The Media Food Chain and Functions of Journalism

To get an accurate read on the current health of the media, it is important to recognize the roles historically played by different actors. While newspapers, TV, and radio all performed multiple functions in the pre-Internet age, they each had particular strengths and fed off each other in generally worthwhile ways. Newspapers tended to do the majority of accountability reporting. Because of the size of their staffs, the mobility of their reporters, and the many column inches they could dedicate to news, they could devote more time and resources to labor- and time-intensive projects, sustain ongoing beat reporting, and offer more in-depth explanation and analysis of complex issues.

The strengths of local TV flowed from the characteristics of the medium: The ability it affords to tell stories using moving images and sound, and to offer them live, has tended to make it the medium of choice for conveying a scene or a dramatic moment—whether the fall of the Berlin wall or a local traffic accident. TV was able to convey news more quickly than print, often airing a story the same day the event occurred. In terms of accountability journalism, television typically did not have sufficient staff to break as many stories as newspapers did, but it served another important function—amplifying, dramatizing, and legitimizing the accountability function of newspapers. Imagine if Watergate had never made it to network news.
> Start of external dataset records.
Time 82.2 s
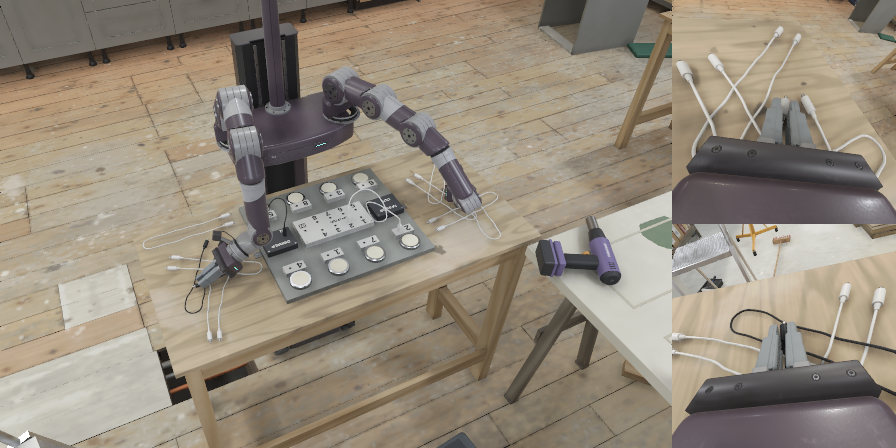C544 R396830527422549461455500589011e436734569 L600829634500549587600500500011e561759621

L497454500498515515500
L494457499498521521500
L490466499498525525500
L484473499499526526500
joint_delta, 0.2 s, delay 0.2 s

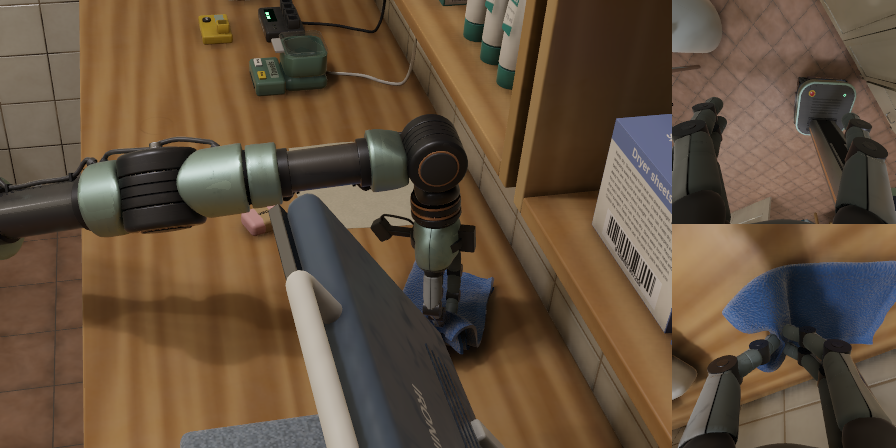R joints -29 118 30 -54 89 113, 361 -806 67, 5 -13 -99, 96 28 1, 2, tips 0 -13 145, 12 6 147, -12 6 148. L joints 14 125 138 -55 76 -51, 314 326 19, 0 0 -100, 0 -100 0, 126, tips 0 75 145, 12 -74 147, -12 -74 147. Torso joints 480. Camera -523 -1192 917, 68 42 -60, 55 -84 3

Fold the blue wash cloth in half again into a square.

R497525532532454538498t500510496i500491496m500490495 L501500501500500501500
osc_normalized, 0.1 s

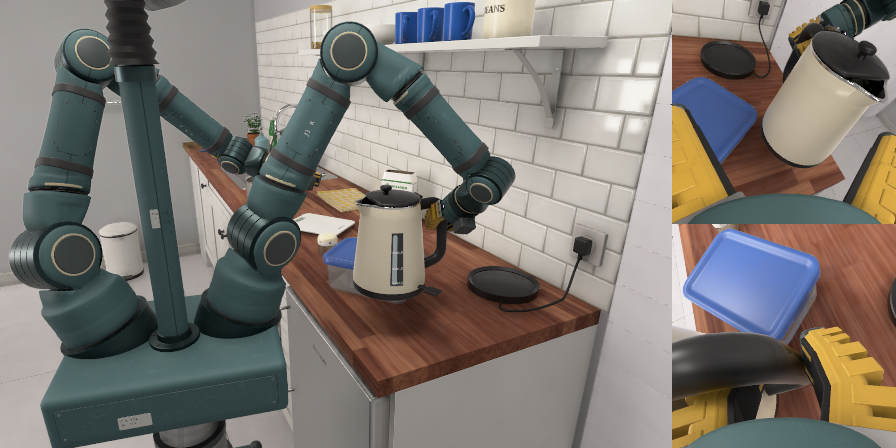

Radio’s role has been similar to TV’s in the sense that it has usually amplified more than it has initiated original journalism. There are many exceptions to these generalities, of course, in which TV and radio stations scooped newspapers or, through their beat reporters, elevated the level of competition among reporters, improving everyone’s game.

So the contraction of newspapers not only affects their readers, but the whole information food chain. In theory, TV and radio could have filled the vacuum left by newspapers, but our research indicates that they are not doing that. That means the ecosystem is missing a key element. Switching metaphors, Alex Jones of the Shorenstein Center on the Press, Politics, and Public Policy refers to the basic reporting newspapers have typically done as the “iron core” of journalism. They bring forth the basic material from which other media craft their products. If too few people are mining the ore, the rest of media output becomes lower quality.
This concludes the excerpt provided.